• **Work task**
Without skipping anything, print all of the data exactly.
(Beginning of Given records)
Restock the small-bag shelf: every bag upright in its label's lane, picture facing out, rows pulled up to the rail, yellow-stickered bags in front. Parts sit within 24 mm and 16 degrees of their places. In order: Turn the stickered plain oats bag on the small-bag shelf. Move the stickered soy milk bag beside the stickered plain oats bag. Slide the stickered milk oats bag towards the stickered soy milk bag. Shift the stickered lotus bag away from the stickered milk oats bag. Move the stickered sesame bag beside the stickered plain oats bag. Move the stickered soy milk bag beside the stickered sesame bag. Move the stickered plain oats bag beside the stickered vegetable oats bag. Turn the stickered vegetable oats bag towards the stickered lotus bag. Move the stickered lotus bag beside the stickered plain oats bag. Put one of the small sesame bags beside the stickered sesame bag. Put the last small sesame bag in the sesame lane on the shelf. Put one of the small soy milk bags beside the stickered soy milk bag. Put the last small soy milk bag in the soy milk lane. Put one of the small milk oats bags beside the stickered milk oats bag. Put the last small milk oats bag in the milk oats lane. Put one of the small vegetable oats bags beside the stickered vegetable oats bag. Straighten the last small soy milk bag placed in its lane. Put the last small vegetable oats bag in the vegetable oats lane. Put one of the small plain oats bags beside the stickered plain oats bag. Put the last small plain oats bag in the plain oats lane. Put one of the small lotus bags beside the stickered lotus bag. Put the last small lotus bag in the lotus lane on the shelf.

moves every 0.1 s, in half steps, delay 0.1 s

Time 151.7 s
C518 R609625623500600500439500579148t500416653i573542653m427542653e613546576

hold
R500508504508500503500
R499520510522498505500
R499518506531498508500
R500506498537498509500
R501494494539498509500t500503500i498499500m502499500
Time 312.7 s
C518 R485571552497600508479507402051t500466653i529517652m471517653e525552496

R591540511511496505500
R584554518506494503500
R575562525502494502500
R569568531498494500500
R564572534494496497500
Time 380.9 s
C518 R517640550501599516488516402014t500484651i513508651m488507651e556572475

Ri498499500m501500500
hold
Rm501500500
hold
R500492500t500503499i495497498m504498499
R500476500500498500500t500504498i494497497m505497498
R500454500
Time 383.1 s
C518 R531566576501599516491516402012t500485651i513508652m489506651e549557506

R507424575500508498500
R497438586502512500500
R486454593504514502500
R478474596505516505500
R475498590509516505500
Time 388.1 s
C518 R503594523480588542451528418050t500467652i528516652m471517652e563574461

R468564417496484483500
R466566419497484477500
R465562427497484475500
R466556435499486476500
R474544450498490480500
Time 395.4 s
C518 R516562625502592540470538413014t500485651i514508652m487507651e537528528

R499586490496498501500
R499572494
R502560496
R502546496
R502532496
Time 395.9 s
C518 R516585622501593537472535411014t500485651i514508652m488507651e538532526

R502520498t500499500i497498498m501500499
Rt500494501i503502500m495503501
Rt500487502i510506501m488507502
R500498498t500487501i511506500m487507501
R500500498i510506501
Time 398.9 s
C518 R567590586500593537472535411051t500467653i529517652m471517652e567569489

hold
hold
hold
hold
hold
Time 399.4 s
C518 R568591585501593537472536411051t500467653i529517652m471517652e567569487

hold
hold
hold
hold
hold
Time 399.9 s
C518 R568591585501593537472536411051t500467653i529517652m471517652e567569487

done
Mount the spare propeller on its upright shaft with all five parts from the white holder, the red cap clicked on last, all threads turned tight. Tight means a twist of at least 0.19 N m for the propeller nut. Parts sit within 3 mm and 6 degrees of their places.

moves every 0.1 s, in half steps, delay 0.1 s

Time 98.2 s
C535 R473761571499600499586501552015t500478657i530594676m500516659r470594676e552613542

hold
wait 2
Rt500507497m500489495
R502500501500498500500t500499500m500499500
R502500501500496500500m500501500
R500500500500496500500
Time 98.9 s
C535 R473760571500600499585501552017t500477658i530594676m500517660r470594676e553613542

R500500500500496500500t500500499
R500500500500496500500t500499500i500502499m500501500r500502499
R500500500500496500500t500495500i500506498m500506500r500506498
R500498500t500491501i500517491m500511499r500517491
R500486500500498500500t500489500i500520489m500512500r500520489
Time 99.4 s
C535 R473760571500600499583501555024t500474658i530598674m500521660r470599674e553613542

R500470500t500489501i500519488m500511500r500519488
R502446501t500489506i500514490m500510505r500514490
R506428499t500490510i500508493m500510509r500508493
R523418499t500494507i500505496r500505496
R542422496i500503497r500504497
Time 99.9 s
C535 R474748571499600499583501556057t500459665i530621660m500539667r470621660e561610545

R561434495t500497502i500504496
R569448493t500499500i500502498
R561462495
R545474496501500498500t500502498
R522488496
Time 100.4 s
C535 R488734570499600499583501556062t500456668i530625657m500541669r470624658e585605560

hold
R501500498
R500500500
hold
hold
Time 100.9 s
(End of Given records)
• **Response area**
Restock the small-bag shelf: every bag upright in its label's lane, picture facing out, rows pulled up to the rail, yellow-stickered bags in front. Parts sit within 24 mm and 16 degrees of their places. In order: Turn the stickered plain oats bag on the small-bag shelf. Move the stickered soy milk bag beside the stickered plain oats bag. Slide the stickered milk oats bag towards the stickered soy milk bag. Shift the stickered lotus bag away from the stickered milk oats bag. Move the stickered sesame bag beside the stickered plain oats bag. Move the stickered soy milk bag beside the stickered sesame bag. Move the stickered plain oats bag beside the stickered vegetable oats bag. Turn the stickered vegetable oats bag towards the stickered lotus bag. Move the stickered lotus bag beside the stickered plain oats bag. Put one of the small sesame bags beside the stickered sesame bag. Put the last small sesame bag in the sesame lane on the shelf. Put one of the small soy milk bags beside the stickered soy milk bag. Put the last small soy milk bag in the soy milk lane. Put one of the small milk oats bags beside the stickered milk oats bag. Put the last small milk oats bag in the milk oats lane. Put one of the small vegetable oats bags beside the stickered vegetable oats bag. Straighten the last small soy milk bag placed in its lane. Put the last small vegetable oats bag in the vegetable oats lane. Put one of the small plain oats bags beside the stickered plain oats bag. Put the last small plain oats bag in the plain oats lane. Put one of the small lotus bags beside the stickered lotus bag. Put the last small lotus bag in the lotus lane on the shelf.

moves every 0.1 s, in half steps, delay 0.1 s

Time 151.7 s
C518 R609625623500600500439500579148t500416653i573542653m427542653e613546576

hold
R500508504508500503500
R499520510522498505500
R499518506531498508500
R500506498537498509500
R501494494539498509500t500503500i498499500m502499500
Time 312.7 s
C518 R485571552497600508479507402051t500466653i529517652m471517653e525552496

R591540511511496505500
R584554518506494503500
R575562525502494502500
R569568531498494500500
R564572534494496497500
Time 380.9 s
C518 R517640550501599516488516402014t500484651i513508651m488507651e556572475

Ri498499500m501500500
hold
Rm501500500
hold
R500492500t500503499i495497498m504498499
R500476500500498500500t500504498i494497497m505497498
R500454500
Time 383.1 s
C518 R531566576501599516491516402012t500485651i513508652m489506651e549557506

R507424575500508498500
R497438586502512500500
R486454593504514502500
R478474596505516505500
R475498590509516505500
Time 388.1 s
C518 R503594523480588542451528418050t500467652i528516652m471517652e563574461

R468564417496484483500
R466566419497484477500
R465562427497484475500
R466556435499486476500
R474544450498490480500
Time 395.4 s
C518 R516562625502592540470538413014t500485651i514508652m487507651e537528528

R499586490496498501500
R499572494
R502560496
R502546496
R502532496
Time 395.9 s
C518 R516585622501593537472535411014t500485651i514508652m488507651e538532526

R502520498t500499500i497498498m501500499
Rt500494501i503502500m495503501
Rt500487502i510506501m488507502
R500498498t500487501i511506500m487507501
R500500498i510506501
Time 398.9 s
C518 R567590586500593537472535411051t500467653i529517652m471517652e567569489

hold
hold
hold
hold
hold
Time 399.4 s
C518 R568591585501593537472536411051t500467653i529517652m471517652e567569487

hold
hold
hold
hold
hold
Time 399.9 s
C518 R568591585501593537472536411051t500467653i529517652m471517652e567569487

done
Mount the spare propeller on its upright shaft with all five parts from the white holder, the red cap clicked on last, all threads turned tight. Tight means a twist of at least 0.19 N m for the propeller nut. Parts sit within 3 mm and 6 degrees of their places.

moves every 0.1 s, in half steps, delay 0.1 s

Time 98.2 s
C535 R473761571499600499586501552015t500478657i530594676m500516659r470594676e552613542

hold
wait 2
Rt500507497m500489495
R502500501500498500500t500499500m500499500
R502500501500496500500m500501500
R500500500500496500500
Time 98.9 s
C535 R473760571500600499585501552017t500477658i530594676m500517660r470594676e553613542

R500500500500496500500t500500499
R500500500500496500500t500499500i500502499m500501500r500502499
R500500500500496500500t500495500i500506498m500506500r500506498
R500498500t500491501i500517491m500511499r500517491
R500486500500498500500t500489500i500520489m500512500r500520489
Time 99.4 s
C535 R473760571500600499583501555024t500474658i530598674m500521660r470599674e553613542

R500470500t500489501i500519488m500511500r500519488
R502446501t500489506i500514490m500510505r500514490
R506428499t500490510i500508493m500510509r500508493
R523418499t500494507i500505496r500505496
R542422496i500503497r500504497
Time 99.9 s
C535 R474748571499600499583501556057t500459665i530621660m500539667r470621660e561610545

R561434495t500497502i500504496
R569448493t500499500i500502498
R561462495
R545474496501500498500t500502498
R522488496
Time 100.4 s
C535 R488734570499600499583501556062t500456668i530625657m500541669r470624658e585605560

hold
R501500498
R500500500
hold
hold
Time 100.9 s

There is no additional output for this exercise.